Zaten hava da sıcak, garip düşüncelerim nemden ter yapıp kafamın her tarafına dağılmış.. beynim su kaynatıyor... eee canım da biraz sıkkın olunca öyle evde "müzikkitapbelkisonrafilm" moduna girdim..
Zaten bugün dışarı da çıkasım yok hiç..  Çünkü kimseyi görmek istemiyorum..
 
Sezen Aksu, Can Dündar babasını kaybettiğinde "Çocukluğun elinden alınmış gibi olursun şimdi” demiş..
Ne güzel özetlemiş...
Ama ben Sezen gibi afili laflar edemeyeceğim.. . 
Babamı özledim ben..
Özledim...
Bu kadar basit ve net..

18 Haziran 2011 Cumartesi

Pişti..

Daha bir önceki yazımı yazdığımın ertesi günü yine komik bir taksi muhabbeti yaşadım..

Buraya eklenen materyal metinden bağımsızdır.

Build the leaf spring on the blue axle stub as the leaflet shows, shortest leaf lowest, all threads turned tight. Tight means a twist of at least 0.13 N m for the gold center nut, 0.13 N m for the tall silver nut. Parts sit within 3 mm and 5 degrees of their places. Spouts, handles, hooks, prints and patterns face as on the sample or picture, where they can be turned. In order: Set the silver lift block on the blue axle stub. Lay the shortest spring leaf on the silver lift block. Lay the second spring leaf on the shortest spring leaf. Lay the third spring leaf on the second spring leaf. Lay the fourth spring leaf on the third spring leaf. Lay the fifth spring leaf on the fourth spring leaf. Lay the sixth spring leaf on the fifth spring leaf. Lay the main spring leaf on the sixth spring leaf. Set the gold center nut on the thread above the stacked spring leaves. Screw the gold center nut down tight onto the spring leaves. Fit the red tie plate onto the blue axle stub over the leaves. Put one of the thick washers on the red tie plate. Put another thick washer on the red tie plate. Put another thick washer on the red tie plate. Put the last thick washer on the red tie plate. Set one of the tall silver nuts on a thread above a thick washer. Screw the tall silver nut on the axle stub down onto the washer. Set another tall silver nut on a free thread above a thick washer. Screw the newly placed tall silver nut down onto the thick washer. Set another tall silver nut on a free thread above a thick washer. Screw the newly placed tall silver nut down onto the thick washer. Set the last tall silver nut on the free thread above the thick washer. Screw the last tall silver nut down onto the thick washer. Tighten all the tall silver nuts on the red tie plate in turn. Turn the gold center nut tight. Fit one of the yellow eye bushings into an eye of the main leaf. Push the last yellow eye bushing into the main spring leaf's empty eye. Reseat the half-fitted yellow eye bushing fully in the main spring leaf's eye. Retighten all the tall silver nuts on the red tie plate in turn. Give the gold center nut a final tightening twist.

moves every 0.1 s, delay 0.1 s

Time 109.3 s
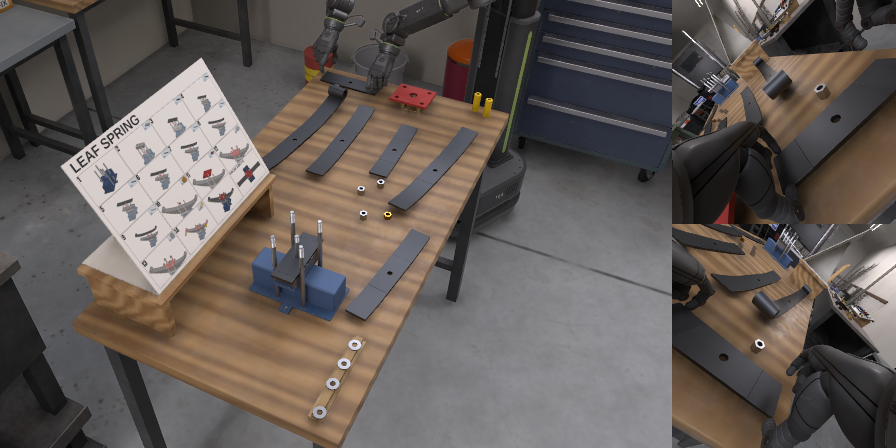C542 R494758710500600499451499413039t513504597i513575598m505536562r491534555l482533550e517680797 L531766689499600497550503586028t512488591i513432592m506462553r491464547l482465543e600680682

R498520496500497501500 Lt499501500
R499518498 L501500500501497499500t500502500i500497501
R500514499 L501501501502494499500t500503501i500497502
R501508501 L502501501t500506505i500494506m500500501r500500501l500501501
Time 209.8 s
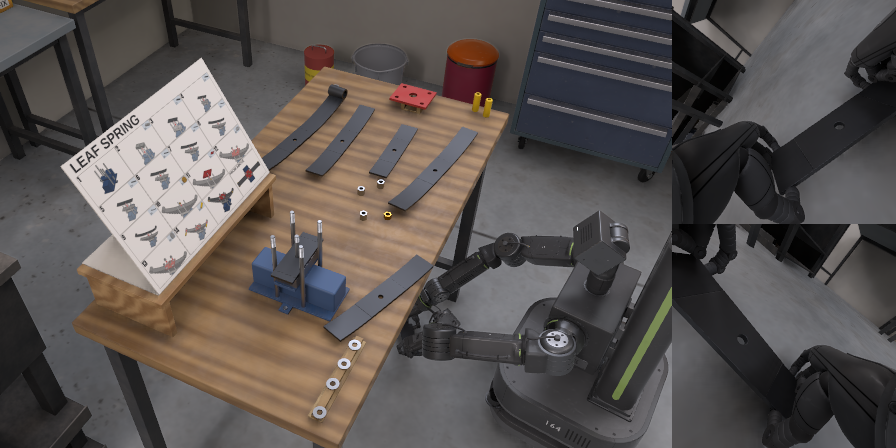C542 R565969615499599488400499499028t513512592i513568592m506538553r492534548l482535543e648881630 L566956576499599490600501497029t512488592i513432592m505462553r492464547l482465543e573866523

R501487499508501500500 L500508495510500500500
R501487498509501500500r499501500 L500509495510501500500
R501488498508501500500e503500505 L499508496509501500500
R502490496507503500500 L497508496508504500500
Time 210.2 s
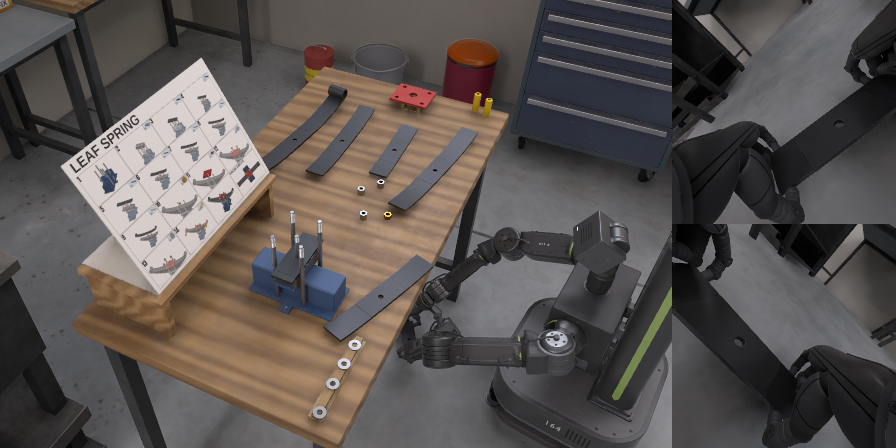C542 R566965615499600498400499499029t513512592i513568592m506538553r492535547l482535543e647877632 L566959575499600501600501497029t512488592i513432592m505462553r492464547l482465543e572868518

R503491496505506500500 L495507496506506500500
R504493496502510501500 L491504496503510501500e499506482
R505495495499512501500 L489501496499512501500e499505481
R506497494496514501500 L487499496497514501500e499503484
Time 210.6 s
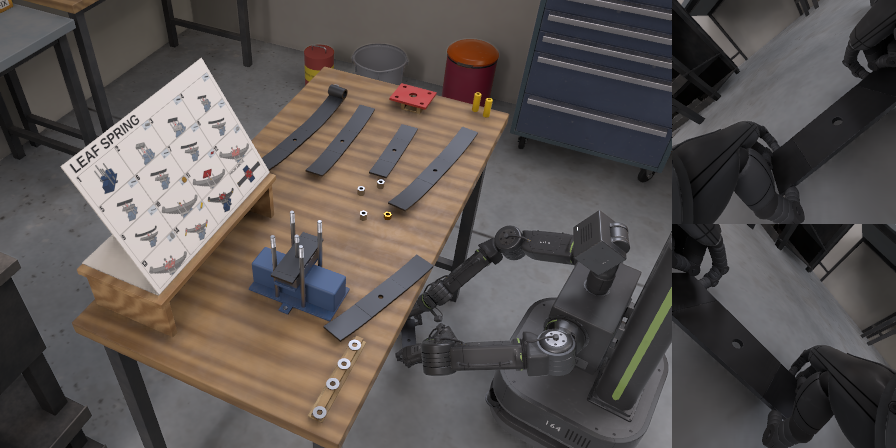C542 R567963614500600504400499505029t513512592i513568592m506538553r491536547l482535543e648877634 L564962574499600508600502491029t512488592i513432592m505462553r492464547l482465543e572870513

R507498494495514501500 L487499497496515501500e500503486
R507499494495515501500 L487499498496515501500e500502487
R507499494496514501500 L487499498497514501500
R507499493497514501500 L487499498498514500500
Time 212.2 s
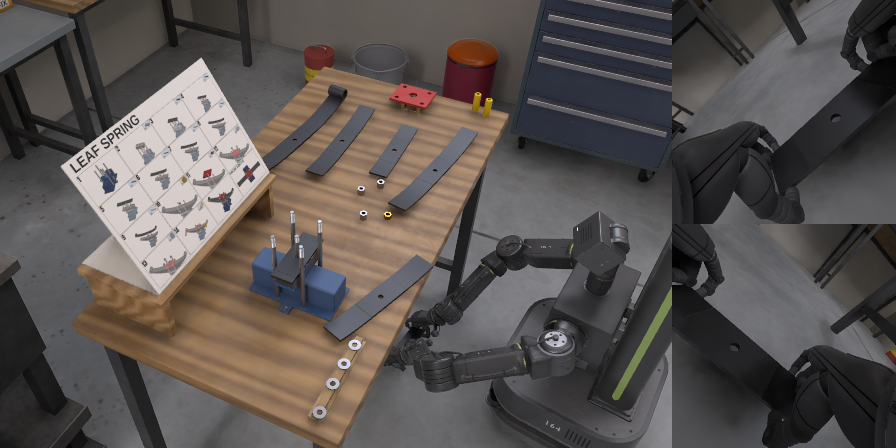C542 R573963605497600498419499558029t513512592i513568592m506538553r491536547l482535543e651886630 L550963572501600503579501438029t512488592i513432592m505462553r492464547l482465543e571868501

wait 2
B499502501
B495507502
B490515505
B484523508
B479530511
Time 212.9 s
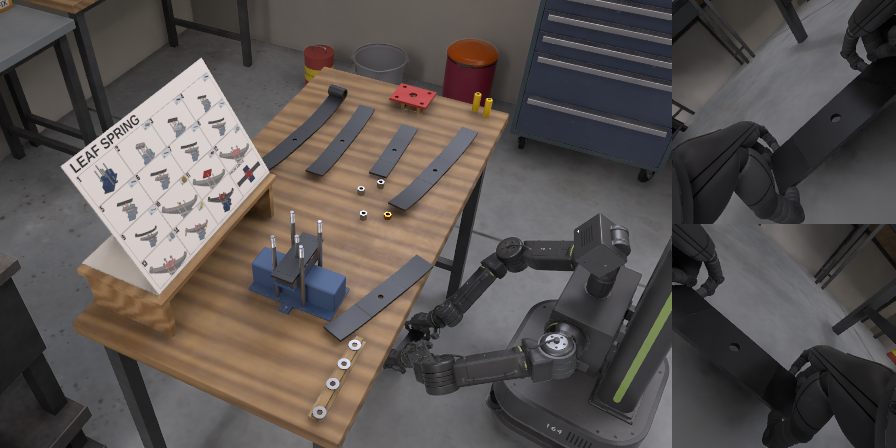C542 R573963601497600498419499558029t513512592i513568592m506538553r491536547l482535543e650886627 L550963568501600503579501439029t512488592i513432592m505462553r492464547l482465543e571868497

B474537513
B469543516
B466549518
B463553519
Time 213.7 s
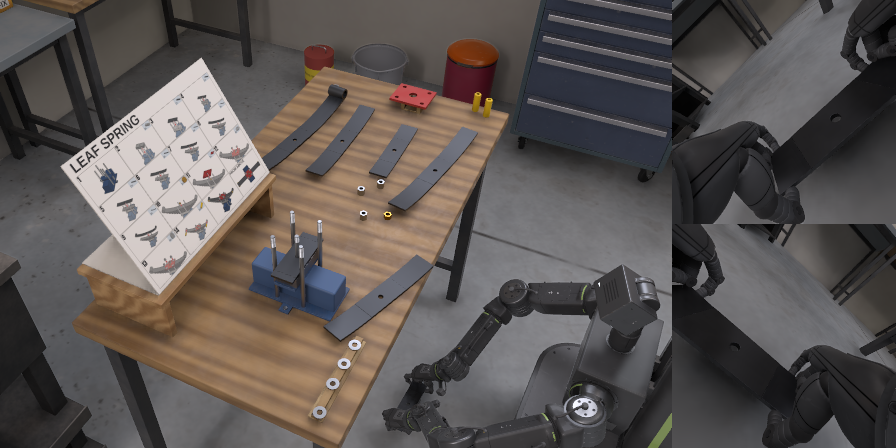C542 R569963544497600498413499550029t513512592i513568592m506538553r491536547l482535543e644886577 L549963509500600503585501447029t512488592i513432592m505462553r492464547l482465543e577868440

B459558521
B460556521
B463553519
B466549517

Daha önce aynı abinin arabasına bindiğimi hatırlayınca dedim abiye beni yine Akmerkez'den almıştınız, şu hastaneye götürdünüz falan.. derken rahatsız mıydınız diye sordu. Ben de evet abi benim genel bir "rahatsızlık" durumum var, rahatsızım ben dedim başladık gülmeye..

Muhabbet ordan aldı başını yürüdü..
Gül gül geberdim resmen.. Taksim'e nasıl geldik valla anlamadım...

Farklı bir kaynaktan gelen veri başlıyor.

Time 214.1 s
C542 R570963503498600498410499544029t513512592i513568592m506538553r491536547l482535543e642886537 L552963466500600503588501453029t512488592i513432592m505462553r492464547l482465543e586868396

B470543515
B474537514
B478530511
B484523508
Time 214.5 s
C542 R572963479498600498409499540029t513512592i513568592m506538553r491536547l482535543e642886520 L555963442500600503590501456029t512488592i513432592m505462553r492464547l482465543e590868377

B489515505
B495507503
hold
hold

 Maksat keyifli muhabbet :))

16 Haziran 2011 Perşembe

Maksat muhabbet

Bu sabah bindiğim takside, ben arabaya biner binmez taksici abi elini cd player'a attı... Off dedim sabah sabah şimdi kimbilir hangi garip şarkıları açacak ve kafam da pek çekmeyecek.. Hele de dünün yapışıp kaldığı, uykusuz ve sisli bu yeni sabah..  Derken Norah Jones çalmaya başlamasın mı!!! Herhalde bu sabaha en iyi eşlik edecek kişi Norah Jones idi.. Ally Mcbeal kafasında geçirsem ya en azından şu birkaç günü :)) Alsam Norah Abla'yı yanıma, piyano eşliğinde şarkı söyleyip şarap içsek falan :)) Yok yok iyiyim merak etmeyin.. Öyle arada gelir :D

Taksici ile çok muhabbet etmedim şarkı güzel gelince.. Ama aslında genel anlamda esnaf, taksi vb..  muhabbetlerini çok severim ben.. saftır.. direktir.. aynı frekansta olmasan da çoğu zaman güler eğlenirsin.. arada da bir Erdener Abi repliğini aratmaz...

-memleket nere abla
-Samsun
-aaa hemşehri sayılırız ben de Artvinliyim

aynı şehir olmamalarını bırak aradaki kilometre farkını söylemiyorum bile :D

başka bir gün bir taksi muhabbeti :

- seçim sonuçlarına ne diyorsun abla
- valla ne diyeyim (politik cevap, nabız ölçme için vakit kazanma:)
- ben MHP'ye verdim abla, Tayyip'i hiç sevmem zaten (renk belli edilir.. kasmaya gerek kalmaz)
- iyi yapmışsın abi.. ben de sevmiyorum Tayyip'i de oyları alıyor ama.. 
- ama bu AKP nasıl oy topladı  biliyor musun, kadınlar kocalarından gizli hep AKP'ye oy verdi, bütün kadınlar AKP'ye oy verdi..bak söylüyorum..valla billllaaaaa..
- peki abi öyle diyorsan öyle olsun bu arada ben müsaitte ineyim :)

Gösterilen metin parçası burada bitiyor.